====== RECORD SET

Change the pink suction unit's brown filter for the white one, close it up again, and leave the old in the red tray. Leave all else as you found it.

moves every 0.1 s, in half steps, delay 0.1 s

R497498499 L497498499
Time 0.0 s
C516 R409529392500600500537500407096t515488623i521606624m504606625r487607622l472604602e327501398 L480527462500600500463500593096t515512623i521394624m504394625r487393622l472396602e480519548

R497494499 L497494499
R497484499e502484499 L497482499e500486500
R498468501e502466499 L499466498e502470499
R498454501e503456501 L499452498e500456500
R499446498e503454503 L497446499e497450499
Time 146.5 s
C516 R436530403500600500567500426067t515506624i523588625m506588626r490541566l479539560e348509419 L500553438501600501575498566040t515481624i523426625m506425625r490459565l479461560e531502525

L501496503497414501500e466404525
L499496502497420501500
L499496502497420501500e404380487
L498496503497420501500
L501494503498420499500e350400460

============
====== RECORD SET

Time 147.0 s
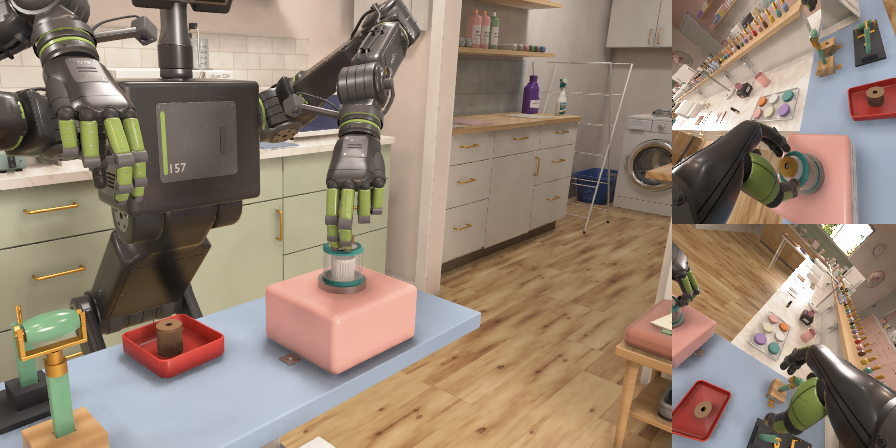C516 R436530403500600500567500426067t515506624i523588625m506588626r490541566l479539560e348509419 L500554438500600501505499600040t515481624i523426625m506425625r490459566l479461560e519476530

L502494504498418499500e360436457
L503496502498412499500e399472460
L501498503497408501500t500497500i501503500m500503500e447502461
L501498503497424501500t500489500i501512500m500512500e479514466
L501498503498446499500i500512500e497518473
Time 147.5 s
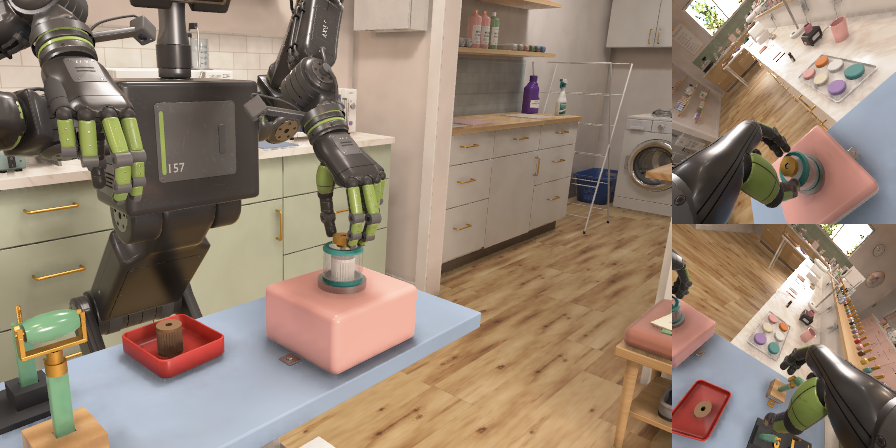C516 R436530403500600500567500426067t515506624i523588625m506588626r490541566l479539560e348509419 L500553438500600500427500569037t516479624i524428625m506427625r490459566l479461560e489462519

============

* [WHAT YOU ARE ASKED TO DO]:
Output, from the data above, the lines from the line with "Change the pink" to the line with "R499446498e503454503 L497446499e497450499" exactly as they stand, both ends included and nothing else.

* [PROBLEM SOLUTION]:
Change the pink suction unit's brown filter for the white one, close it up again, and leave the old in the red tray. Leave all else as you found it.

moves every 0.1 s, in half steps, delay 0.1 s

R497498499 L497498499
Time 0.0 s
C516 R409529392500600500537500407096t515488623i521606624m504606625r487607622l472604602e327501398 L480527462500600500463500593096t515512623i521394624m504394625r487393622l472396602e480519548

R497494499 L497494499
R497484499e502484499 L497482499e500486500
R498468501e502466499 L499466498e502470499
R498454501e503456501 L499452498e500456500
R499446498e503454503 L497446499e497450499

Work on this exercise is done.